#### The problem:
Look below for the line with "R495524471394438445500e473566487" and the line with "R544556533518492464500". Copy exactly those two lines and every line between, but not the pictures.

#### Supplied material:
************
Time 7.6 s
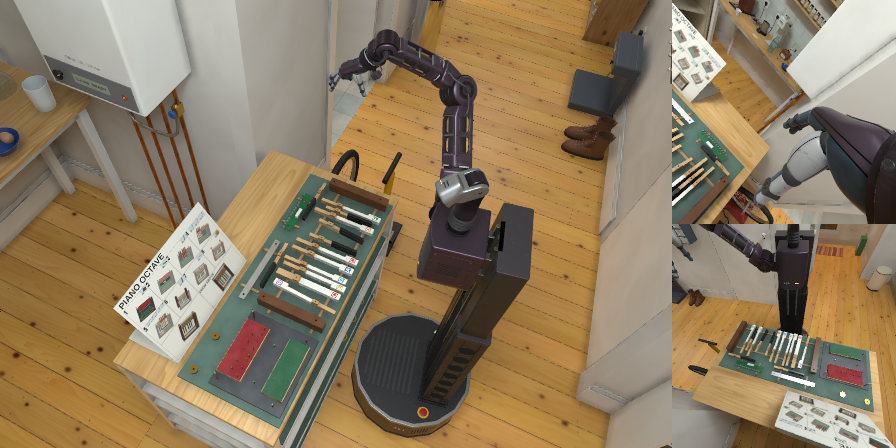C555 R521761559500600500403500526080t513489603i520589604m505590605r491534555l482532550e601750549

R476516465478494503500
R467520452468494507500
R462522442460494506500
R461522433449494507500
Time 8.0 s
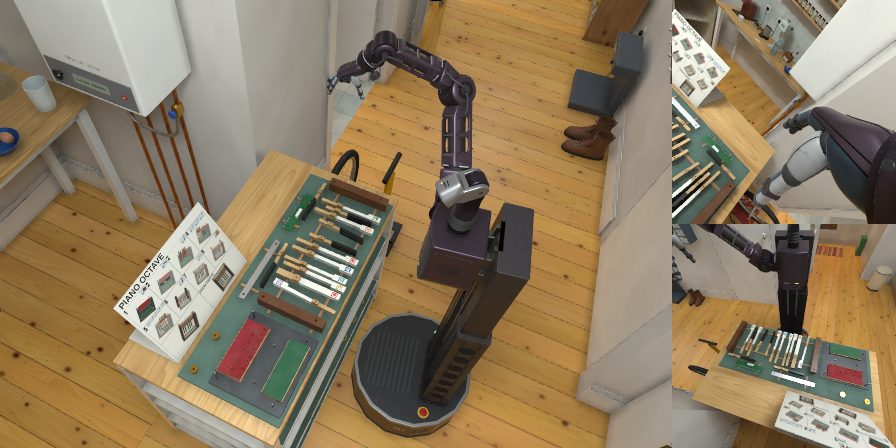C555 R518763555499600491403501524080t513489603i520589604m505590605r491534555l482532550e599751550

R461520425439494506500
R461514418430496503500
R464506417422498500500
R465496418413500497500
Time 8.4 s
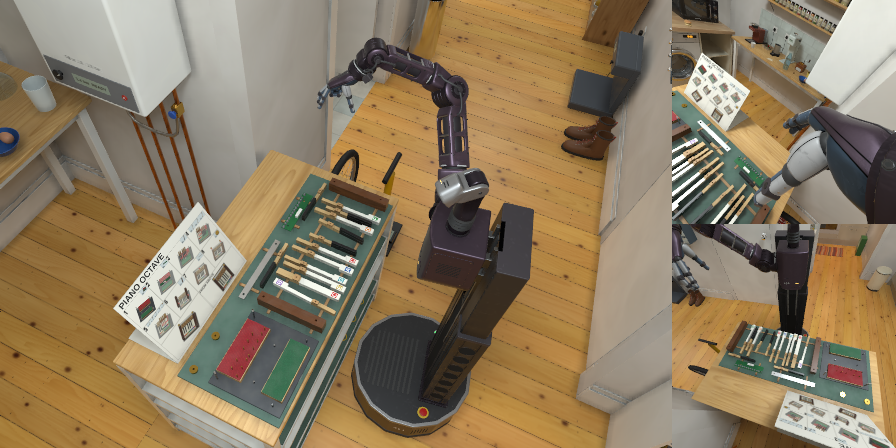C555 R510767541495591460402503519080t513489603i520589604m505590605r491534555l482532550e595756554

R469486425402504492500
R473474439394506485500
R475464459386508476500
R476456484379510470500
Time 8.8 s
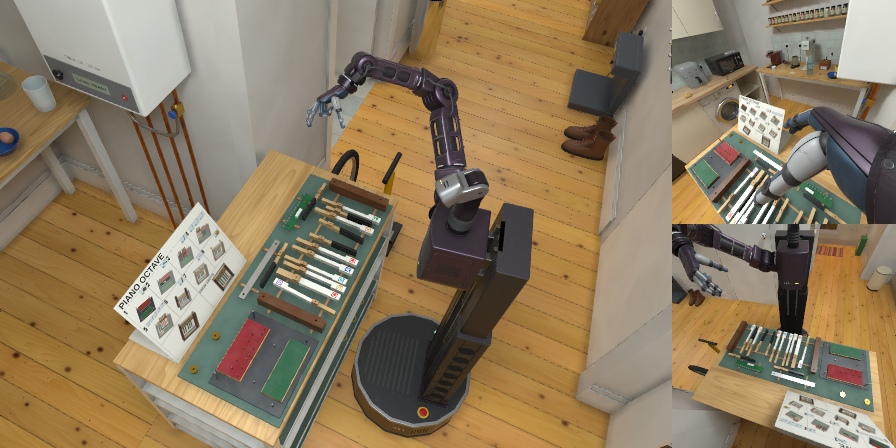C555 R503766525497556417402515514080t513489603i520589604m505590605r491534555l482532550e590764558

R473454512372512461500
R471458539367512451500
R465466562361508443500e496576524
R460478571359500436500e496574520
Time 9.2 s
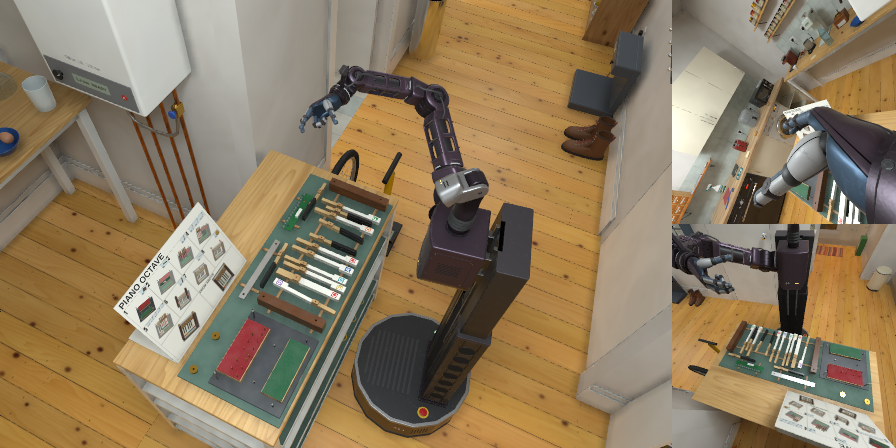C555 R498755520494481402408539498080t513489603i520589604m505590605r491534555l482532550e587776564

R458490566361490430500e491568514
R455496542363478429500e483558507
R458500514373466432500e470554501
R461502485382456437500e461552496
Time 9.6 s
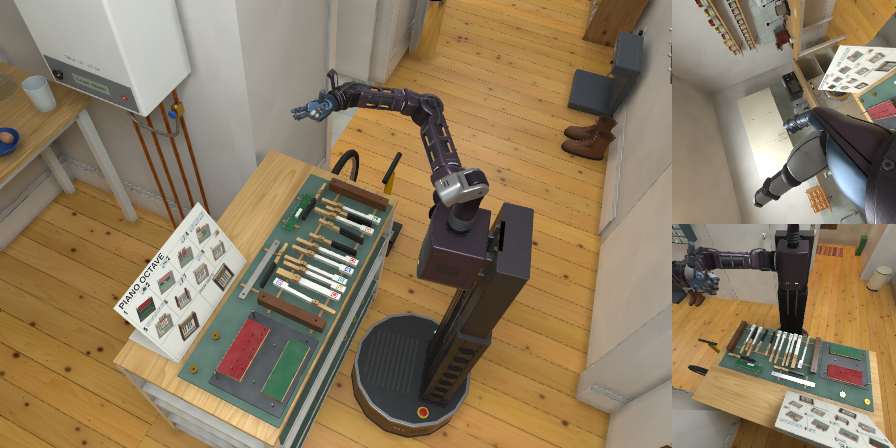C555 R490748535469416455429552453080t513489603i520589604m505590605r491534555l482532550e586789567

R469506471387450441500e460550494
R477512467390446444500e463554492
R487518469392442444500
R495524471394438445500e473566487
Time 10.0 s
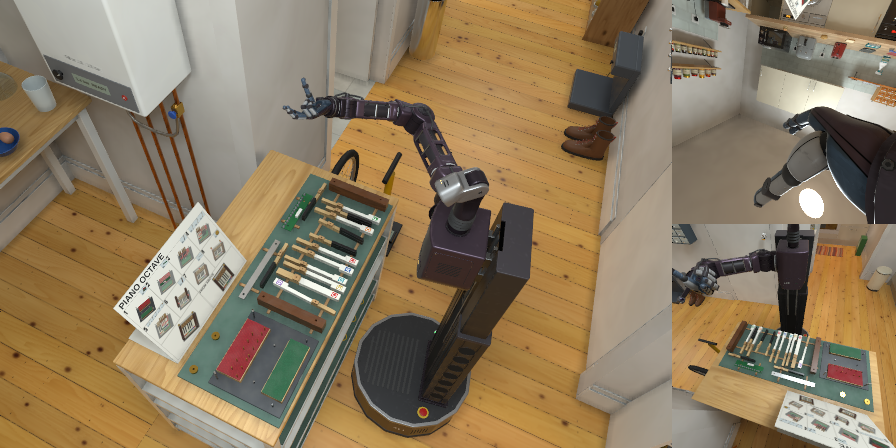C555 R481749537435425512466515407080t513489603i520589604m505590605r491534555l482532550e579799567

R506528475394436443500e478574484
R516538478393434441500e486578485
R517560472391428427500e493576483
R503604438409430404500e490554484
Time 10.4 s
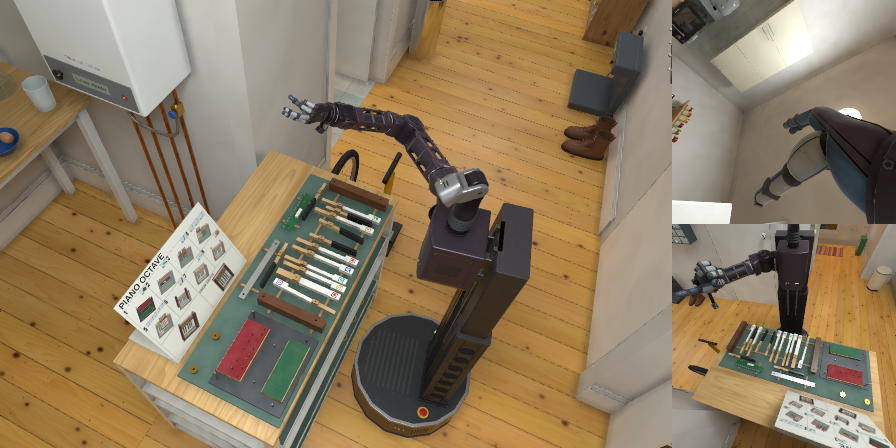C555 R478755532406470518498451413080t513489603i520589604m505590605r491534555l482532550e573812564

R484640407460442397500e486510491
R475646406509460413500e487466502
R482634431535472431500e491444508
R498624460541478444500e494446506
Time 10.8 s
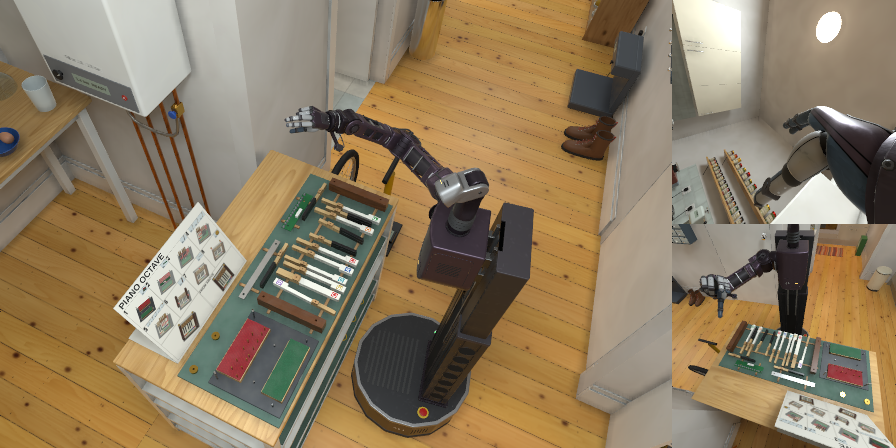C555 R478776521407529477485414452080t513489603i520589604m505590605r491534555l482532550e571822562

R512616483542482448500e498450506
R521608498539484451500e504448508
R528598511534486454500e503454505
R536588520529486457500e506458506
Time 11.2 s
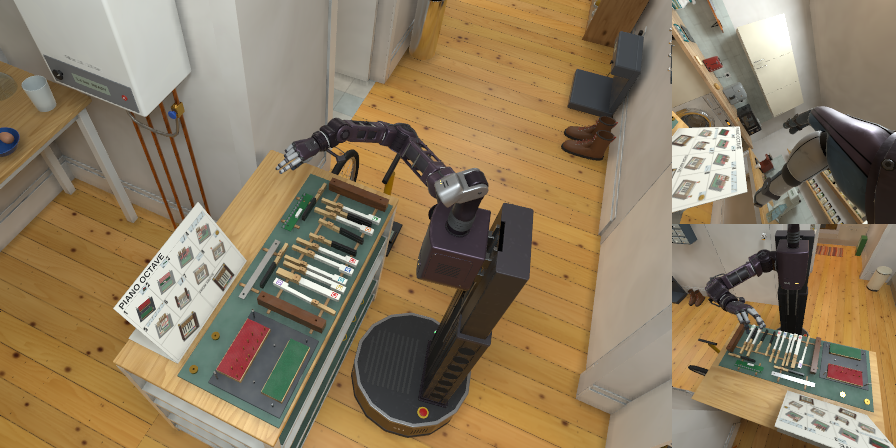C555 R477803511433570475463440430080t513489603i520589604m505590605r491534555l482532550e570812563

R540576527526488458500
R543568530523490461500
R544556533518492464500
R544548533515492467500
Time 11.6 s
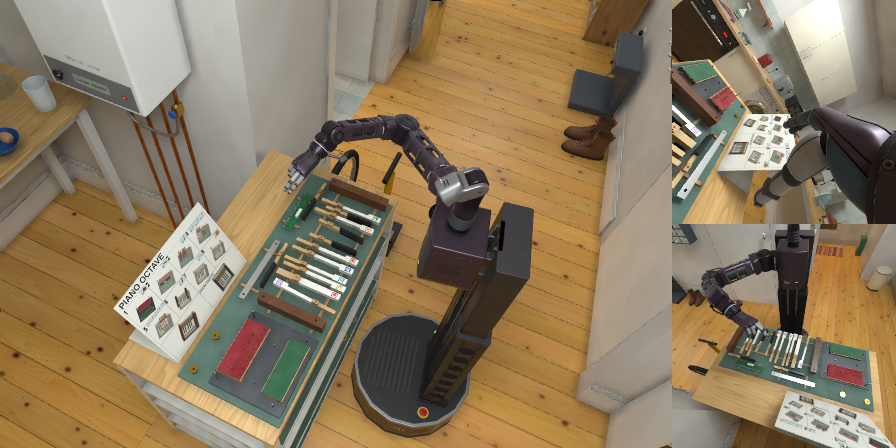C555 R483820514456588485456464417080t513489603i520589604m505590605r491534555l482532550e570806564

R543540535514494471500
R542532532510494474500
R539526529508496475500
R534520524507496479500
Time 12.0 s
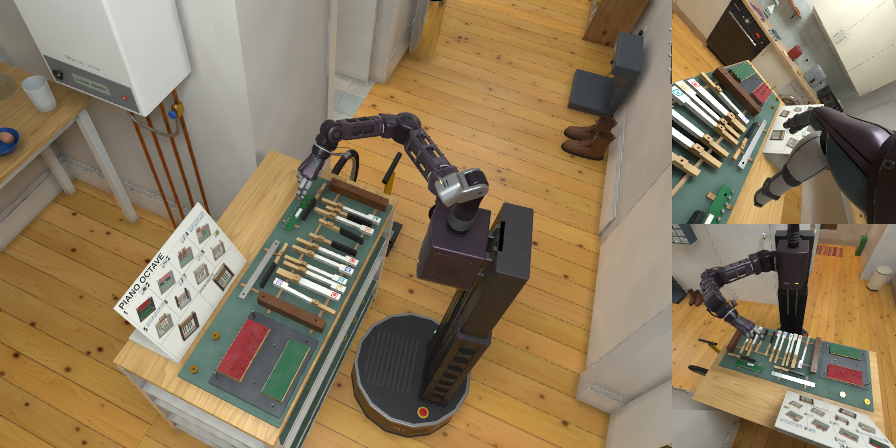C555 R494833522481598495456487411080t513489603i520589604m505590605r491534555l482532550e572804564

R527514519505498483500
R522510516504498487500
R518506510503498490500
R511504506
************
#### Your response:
R495524471394438445500e473566487
Time 10.0 s
C555 R481749537435425512466515407080t513489603i520589604m505590605r491534555l482532550e579799567

R506528475394436443500e478574484
R516538478393434441500e486578485
R517560472391428427500e493576483
R503604438409430404500e490554484
Time 10.4 s
C555 R478755532406470518498451413080t513489603i520589604m505590605r491534555l482532550e573812564

R484640407460442397500e486510491
R475646406509460413500e487466502
R482634431535472431500e491444508
R498624460541478444500e494446506
Time 10.8 s
C555 R478776521407529477485414452080t513489603i520589604m505590605r491534555l482532550e571822562

R512616483542482448500e498450506
R521608498539484451500e504448508
R528598511534486454500e503454505
R536588520529486457500e506458506
Time 11.2 s
C555 R477803511433570475463440430080t513489603i520589604m505590605r491534555l482532550e570812563

R540576527526488458500
R543568530523490461500
R544556533518492464500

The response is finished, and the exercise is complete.